In the present simulation study, the structure and dynamics of graphene–fullerene nanocomposite has been investigated using all atom molecular dynamics simulation technique. The formation of graphene–fullerene nanocomposite constituting graphene and self-assembly of 12 bucky balls has been demonstrated. The structure, size, interparticle separation, spatial distribution, temperature effect, mobility and conformation of graphene–fullerene nanocomposite, and the influence of single and two layers of graphene on the structure of graphene–fullerene nanocomposite have been determined and discussed in detail.

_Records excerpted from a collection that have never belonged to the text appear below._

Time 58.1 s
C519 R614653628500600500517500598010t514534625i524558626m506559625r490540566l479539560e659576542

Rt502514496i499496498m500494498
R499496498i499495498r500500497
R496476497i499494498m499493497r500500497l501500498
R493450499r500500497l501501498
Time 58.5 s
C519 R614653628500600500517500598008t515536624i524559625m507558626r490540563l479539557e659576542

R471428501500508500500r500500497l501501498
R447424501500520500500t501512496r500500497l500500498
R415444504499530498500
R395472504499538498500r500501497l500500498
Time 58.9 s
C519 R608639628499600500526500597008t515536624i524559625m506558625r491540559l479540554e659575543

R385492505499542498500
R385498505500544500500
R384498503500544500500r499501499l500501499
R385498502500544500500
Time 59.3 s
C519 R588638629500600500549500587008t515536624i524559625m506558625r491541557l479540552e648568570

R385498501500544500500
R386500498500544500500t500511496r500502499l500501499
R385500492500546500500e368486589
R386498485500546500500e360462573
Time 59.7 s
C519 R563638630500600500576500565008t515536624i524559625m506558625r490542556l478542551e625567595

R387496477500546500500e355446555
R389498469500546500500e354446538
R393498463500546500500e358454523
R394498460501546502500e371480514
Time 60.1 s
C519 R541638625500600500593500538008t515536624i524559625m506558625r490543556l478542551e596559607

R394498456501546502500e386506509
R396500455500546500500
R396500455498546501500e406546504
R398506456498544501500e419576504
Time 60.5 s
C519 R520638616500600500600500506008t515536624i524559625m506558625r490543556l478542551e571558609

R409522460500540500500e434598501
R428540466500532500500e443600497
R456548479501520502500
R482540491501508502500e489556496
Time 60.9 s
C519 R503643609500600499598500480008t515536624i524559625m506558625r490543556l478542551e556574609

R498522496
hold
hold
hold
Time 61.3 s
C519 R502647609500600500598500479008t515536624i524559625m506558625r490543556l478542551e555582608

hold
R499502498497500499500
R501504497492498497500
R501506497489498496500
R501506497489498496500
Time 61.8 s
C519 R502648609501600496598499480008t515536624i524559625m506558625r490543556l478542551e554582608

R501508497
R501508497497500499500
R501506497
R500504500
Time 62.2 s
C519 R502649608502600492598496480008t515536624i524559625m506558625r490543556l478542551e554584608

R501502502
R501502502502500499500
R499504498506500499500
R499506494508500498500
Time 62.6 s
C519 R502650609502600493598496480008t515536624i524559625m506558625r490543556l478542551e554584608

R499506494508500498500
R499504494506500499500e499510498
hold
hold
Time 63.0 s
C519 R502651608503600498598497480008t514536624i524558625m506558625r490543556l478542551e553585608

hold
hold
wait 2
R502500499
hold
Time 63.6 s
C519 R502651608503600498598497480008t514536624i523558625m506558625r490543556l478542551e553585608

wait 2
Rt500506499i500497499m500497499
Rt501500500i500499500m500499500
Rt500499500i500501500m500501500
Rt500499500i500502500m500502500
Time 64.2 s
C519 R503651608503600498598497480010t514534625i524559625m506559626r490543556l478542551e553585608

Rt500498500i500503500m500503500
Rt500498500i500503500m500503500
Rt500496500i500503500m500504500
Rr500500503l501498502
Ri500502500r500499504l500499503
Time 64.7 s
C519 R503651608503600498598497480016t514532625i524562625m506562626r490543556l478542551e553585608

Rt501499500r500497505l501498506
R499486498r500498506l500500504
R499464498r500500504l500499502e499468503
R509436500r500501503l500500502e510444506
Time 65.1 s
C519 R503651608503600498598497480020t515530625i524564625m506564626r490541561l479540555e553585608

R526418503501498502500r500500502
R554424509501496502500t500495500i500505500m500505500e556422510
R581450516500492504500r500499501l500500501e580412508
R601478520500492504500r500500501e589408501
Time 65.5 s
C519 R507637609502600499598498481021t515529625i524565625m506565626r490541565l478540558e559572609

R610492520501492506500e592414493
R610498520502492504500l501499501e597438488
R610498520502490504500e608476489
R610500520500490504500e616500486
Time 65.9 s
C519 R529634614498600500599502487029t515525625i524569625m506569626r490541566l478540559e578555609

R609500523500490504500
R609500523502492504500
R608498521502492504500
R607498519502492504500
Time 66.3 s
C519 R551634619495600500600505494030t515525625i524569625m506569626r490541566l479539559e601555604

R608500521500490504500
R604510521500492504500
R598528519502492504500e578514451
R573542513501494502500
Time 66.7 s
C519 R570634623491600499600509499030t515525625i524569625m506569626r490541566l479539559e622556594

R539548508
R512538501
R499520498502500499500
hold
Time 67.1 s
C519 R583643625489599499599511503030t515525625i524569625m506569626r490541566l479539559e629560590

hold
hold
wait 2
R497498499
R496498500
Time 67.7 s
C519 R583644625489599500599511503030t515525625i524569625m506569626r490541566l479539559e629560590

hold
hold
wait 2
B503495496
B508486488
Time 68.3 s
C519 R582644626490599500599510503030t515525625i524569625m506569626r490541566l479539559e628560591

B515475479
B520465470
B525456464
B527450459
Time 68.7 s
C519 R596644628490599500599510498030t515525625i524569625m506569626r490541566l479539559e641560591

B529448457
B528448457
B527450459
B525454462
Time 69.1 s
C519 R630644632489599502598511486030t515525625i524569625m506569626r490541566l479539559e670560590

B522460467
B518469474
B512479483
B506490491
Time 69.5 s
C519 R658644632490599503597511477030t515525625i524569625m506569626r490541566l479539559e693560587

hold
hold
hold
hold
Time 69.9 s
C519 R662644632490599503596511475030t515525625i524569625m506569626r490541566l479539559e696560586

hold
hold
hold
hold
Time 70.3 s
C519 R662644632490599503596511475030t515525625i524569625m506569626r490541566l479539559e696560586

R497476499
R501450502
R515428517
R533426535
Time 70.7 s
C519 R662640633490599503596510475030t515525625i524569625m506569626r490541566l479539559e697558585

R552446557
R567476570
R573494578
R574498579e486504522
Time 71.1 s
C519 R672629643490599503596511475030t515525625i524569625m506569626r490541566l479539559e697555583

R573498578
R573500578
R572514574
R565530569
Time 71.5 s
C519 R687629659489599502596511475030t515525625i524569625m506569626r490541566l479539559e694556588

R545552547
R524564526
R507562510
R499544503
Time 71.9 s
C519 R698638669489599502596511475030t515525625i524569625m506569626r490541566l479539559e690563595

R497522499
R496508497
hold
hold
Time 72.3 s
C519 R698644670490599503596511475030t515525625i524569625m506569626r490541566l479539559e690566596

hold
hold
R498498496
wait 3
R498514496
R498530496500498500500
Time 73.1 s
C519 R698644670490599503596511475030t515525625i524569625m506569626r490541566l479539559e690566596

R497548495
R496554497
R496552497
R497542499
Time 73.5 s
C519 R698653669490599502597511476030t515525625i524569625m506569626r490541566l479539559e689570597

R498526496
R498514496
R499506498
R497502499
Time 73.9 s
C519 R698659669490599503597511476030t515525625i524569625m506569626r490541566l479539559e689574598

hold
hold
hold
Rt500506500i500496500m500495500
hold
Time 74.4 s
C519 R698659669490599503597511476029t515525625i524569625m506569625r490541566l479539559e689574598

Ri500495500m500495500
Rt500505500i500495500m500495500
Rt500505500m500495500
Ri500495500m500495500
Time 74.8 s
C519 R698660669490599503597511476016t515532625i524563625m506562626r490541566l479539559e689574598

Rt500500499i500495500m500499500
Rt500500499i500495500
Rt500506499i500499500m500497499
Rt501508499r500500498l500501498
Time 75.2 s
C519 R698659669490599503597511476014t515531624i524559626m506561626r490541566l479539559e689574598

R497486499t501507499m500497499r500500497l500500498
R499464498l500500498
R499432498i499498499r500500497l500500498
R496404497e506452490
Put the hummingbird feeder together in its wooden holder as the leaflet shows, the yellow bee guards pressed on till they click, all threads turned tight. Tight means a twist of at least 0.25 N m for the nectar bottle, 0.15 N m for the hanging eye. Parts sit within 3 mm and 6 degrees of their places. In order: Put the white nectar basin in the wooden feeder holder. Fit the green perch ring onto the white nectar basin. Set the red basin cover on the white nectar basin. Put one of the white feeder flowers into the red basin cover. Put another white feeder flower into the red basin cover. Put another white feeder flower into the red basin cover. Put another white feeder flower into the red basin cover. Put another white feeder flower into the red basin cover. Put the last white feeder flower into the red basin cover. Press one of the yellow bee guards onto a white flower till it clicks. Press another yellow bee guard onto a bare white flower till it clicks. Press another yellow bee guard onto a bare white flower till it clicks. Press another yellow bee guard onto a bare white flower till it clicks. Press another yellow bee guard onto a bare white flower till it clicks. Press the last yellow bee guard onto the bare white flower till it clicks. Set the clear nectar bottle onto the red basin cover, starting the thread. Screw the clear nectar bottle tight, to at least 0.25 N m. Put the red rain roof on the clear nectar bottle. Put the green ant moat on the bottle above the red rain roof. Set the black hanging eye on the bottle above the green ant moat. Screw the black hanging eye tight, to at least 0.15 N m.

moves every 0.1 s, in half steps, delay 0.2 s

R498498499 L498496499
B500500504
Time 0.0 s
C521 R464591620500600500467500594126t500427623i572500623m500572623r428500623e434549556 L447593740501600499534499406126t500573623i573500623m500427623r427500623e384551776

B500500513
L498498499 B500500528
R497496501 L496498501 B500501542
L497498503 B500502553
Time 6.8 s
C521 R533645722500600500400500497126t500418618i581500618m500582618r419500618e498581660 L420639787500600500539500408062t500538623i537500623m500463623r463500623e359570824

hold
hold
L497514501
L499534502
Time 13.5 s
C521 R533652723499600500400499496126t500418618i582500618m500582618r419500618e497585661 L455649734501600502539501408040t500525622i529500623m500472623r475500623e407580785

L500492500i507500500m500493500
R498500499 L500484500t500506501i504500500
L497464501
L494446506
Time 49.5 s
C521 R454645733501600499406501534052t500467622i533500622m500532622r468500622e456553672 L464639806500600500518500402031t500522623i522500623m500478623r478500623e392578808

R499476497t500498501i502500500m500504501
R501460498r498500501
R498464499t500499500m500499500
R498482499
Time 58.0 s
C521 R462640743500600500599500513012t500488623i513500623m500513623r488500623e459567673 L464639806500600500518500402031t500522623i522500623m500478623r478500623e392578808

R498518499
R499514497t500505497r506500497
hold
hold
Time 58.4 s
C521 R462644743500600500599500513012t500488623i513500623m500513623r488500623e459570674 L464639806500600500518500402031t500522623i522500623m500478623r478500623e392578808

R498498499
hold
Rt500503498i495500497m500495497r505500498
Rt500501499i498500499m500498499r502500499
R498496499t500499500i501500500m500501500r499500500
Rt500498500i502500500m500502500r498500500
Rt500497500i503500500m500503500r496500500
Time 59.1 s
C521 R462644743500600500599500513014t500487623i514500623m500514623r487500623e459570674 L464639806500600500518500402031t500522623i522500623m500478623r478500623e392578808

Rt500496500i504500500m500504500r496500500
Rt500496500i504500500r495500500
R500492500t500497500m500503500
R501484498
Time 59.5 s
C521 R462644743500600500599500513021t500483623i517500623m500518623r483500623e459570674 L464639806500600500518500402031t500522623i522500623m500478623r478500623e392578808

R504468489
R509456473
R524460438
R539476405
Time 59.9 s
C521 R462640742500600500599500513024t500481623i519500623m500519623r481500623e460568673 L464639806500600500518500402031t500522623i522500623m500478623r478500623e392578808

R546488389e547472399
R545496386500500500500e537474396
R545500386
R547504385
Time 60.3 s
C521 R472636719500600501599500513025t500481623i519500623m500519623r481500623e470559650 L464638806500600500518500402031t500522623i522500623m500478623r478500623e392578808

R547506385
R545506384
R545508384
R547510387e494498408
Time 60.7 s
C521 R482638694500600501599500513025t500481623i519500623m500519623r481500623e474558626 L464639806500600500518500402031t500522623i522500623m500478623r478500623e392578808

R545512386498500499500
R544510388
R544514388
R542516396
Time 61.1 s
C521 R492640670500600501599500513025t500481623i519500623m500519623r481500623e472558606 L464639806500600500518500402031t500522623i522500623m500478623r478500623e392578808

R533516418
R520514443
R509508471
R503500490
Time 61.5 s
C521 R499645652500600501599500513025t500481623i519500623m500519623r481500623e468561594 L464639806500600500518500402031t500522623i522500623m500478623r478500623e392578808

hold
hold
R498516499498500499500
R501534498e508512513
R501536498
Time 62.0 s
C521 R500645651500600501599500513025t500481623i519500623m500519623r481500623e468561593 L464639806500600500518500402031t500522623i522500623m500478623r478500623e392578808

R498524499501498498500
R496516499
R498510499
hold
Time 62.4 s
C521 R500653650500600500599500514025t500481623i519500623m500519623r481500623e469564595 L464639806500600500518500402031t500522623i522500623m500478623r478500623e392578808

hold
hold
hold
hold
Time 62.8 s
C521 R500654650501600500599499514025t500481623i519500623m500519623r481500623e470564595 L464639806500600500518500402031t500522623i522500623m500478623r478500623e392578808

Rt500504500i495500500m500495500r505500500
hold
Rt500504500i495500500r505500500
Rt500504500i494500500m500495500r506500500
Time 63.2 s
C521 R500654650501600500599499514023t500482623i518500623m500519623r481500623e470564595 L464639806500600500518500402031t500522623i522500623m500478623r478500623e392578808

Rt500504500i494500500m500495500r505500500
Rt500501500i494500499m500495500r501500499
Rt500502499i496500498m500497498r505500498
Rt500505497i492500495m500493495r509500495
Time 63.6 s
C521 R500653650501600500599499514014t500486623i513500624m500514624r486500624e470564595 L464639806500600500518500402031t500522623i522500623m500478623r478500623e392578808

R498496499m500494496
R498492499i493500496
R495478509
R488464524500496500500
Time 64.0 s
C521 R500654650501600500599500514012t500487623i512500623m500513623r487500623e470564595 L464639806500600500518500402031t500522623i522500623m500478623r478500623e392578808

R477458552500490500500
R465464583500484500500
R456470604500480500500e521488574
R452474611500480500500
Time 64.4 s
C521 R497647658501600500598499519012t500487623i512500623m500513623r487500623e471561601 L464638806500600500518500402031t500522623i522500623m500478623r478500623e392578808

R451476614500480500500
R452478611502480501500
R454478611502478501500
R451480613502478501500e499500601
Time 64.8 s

This simulation result may possibly aid the design and development of graphene–fullerene hybrid nanomaterials for future biological and technological applications.

Keywords

Graphene fullerene nanohybrid self-assembly molecular dynamics simulation 

Notes

Acknowledgements

The author expresses her sincere thanks to SERB Fast Track Project [SR/FTP/PS-214/2012], New Delhi for the financial support. All the simulations were carried out in High Performance Computing Cluster at SASTRA Deemed University, Thanjavur, Tamil Nadu, India. The author thanks Dr L Ramya, School of Chemical and Biotechnology, SASTRA Deemed University, Thanjavur, Tamilnadu, India for her valuable suggestions.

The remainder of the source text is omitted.